No había una verdadera revolución allí, por el momento, sino solo lo que Gorki describiría más tarde como un tumulto campesino.
– ¿Por qué el zar no trae tropas del frente para restaurar el orden? -preguntó Yúriev, y yo averigüé más tarde, por Sergio, que el general Alexéiev, que servía como jefe del Estado Mayor de Niki, temía que si enviaba a sus tropas lo único que pasaría es que perderían la disciplina y se unirían al motín, y entonces todo estaría perdido.

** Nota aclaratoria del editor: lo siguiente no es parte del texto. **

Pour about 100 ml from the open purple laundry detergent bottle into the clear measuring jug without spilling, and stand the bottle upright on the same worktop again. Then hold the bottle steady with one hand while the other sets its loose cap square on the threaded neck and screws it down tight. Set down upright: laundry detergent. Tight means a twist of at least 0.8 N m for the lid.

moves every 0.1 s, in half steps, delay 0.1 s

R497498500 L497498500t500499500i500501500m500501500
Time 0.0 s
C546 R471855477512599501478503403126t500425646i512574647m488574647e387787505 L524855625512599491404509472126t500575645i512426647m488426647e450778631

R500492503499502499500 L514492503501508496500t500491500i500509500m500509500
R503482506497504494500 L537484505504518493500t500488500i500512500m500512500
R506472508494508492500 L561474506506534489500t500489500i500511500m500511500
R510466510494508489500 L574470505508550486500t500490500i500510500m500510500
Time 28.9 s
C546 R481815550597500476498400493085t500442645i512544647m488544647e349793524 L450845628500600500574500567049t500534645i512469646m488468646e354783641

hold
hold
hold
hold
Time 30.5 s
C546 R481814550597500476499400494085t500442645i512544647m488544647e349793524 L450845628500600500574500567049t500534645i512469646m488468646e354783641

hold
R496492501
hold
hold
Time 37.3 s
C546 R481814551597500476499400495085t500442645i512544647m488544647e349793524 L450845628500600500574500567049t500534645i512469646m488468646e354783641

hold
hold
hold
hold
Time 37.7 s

Por rodas las calles andaban hombres con espadas, bayonetas, cuchillos de carnicero, revólveres, palos… y nosotros, cinco pisos por encima de la masa de gente, oíamos el eco de los gritos, disparos, cristales rotos. El jefe del Distrito Militar de Petrogrado había intentado enviar un regimiento leal al régimen al Palacio de Invierno, pero allí, después de abrirse camino por las calles, encontraron que no los dejaban pasar los sirvientes con librea por orden del hermano de Niki, Miguel, a quien preocupaba que los hombres ensuciaran con sus botas el suelo del palacio y rompieran la porcelana, de modo que las tropas, desmoralizadas, se limitaron a unirse a la multitud. Fue una comedia de los errores, como un ballet mal ensayado, en el cual los bailarines, no acostumbrados a verse unos a otros con sus nuevos trajes y sin seguridad alguna en sus pasos, iban tropezando y dándose empujones unos a otros y acababan cayendo.